Frequently asked questions
- What is a collar on CEVA?
- A collar on CEVA is the collar strategy applied to CEVA (stock). The strategy is structurally neutral (protective): A collar pairs long stock with a protective out-of-the-money put financed by a short out-of-the-money call, capping both tails of the position around the current spot. With CEVA stock trading near $47.65, the strikes shown on this page are snapped to the nearest listed CEVA chain strike and the premiums come straight from the end-of-day bid/ask midpoint.
- How are CEVA collar max profit and max loss calculated?
- Max profit roughly equals short-call strike minus cost basis plus net premium; max loss roughly equals cost basis minus long-put strike minus net premium. Breakeven shifts by the net premium. For the CEVA collar priced from the end-of-day chain at a 30-day expiry (ATM IV 102.80%), the computed maximum profit is unbounded per contract and the computed maximum loss is unbounded per contract. Live intraday quotes will differ as the chain moves through the trading session.
- What is the breakeven for a CEVA collar?
- The breakeven for the CEVA collar priced on this page is no defined breakeven on the modeled curve at expiration, derived from end-of-day chain premiums. Breakeven is the underlying price at which the strategy's P&L crosses zero ignoring transaction costs and assignment risk. The current CEVA market-implied 1-standard-deviation expected move is approximately 29.47%; if the move sits well outside the breakeven distance, the structure's risk-reward becomes correspondingly tighter.
- When should you consider a collar on CEVA?

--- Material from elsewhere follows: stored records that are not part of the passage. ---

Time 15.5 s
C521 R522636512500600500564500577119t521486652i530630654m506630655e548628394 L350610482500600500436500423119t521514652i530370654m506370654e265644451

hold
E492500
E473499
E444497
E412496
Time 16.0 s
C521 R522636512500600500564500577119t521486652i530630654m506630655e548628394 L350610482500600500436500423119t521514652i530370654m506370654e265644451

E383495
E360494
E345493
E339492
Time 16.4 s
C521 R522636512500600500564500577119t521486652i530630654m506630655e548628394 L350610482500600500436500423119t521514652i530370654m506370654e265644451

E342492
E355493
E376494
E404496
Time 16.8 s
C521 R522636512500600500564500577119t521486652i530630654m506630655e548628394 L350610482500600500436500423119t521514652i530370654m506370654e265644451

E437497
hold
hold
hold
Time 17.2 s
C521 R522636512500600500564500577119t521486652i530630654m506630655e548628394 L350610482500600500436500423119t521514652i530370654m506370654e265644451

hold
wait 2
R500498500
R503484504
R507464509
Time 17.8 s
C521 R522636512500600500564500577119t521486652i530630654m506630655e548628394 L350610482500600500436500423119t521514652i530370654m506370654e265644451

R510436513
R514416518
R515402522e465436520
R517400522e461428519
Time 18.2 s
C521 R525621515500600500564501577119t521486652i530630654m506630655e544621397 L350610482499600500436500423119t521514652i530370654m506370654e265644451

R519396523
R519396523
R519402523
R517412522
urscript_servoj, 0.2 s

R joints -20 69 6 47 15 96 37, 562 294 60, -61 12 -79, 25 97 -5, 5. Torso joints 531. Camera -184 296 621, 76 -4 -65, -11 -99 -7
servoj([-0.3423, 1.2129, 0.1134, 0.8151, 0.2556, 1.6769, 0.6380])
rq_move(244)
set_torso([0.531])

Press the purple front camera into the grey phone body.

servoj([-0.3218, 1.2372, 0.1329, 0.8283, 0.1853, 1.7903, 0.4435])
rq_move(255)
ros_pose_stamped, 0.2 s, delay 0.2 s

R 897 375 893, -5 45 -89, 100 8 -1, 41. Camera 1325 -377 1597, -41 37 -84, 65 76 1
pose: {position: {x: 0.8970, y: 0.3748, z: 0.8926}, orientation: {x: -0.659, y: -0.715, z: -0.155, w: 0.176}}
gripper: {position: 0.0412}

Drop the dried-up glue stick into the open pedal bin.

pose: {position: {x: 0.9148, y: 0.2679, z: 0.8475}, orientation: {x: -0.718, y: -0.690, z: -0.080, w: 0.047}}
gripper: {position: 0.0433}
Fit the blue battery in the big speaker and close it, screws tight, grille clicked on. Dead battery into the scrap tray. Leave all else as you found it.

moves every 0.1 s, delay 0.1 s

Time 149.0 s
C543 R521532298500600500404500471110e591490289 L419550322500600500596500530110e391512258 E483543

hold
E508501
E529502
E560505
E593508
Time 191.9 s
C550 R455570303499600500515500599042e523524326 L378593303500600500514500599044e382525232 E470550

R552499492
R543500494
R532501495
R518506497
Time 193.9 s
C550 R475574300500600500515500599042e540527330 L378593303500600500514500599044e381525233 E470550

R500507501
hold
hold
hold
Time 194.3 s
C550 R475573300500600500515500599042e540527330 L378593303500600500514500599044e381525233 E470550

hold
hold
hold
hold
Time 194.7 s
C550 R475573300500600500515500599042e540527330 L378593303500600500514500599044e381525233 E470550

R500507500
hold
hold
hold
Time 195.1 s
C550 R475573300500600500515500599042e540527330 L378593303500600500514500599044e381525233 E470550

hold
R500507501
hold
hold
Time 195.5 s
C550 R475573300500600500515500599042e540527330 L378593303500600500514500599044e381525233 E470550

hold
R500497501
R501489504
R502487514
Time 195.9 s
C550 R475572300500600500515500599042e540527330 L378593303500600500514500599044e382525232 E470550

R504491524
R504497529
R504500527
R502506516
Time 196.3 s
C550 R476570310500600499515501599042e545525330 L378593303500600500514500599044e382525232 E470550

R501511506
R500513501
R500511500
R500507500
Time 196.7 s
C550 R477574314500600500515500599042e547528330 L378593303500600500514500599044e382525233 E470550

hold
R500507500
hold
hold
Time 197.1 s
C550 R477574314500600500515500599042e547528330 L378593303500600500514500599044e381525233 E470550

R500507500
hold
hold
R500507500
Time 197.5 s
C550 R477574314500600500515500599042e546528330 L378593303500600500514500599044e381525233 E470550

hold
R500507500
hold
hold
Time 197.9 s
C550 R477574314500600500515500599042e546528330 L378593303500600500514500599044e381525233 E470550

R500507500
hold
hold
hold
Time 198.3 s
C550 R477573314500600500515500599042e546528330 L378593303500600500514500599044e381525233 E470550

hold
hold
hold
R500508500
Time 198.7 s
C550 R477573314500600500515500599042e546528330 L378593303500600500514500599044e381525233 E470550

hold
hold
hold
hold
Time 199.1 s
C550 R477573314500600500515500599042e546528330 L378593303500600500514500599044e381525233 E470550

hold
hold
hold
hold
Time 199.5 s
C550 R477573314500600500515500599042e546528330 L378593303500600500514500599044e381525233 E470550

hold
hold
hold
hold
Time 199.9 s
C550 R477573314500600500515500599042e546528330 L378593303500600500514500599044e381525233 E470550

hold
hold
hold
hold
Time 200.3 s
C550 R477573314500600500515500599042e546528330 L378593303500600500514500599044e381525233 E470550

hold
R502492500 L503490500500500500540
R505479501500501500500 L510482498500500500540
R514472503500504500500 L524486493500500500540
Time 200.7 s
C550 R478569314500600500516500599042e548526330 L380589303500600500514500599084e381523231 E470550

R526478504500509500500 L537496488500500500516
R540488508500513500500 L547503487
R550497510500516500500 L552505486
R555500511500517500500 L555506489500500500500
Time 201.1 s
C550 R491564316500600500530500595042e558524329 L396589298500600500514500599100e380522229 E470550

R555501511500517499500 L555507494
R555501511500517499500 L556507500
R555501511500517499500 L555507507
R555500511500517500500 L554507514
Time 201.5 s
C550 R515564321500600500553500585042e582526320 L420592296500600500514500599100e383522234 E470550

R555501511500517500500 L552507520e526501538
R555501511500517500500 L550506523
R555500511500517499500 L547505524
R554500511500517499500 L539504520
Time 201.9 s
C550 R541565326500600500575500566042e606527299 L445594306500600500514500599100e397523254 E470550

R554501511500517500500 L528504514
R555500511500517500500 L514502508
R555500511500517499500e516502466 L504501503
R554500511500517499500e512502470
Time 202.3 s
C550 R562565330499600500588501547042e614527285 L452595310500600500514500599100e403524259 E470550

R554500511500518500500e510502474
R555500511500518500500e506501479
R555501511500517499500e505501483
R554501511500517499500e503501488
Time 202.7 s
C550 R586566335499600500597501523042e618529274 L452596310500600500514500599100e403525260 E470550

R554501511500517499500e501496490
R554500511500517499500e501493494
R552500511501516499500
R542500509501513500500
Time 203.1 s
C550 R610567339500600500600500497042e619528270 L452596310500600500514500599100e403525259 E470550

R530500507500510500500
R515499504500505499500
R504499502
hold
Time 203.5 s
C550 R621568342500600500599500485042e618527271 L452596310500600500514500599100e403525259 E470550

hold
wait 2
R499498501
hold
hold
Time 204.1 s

- Collars on CEVA hedge an existing long CEVA stock position; the long put sets a floor while the short call finances it, often run as a near-zero-cost hedge during expected volatility windows.
- How does current CEVA implied volatility affect this collar?
- CEVA ATM IV is at 102.80% with IV rank near 62.33%, which is mid-range against its 1-year history. Strategy selection depends more on directional thesis and expected move than on a strong IV signal.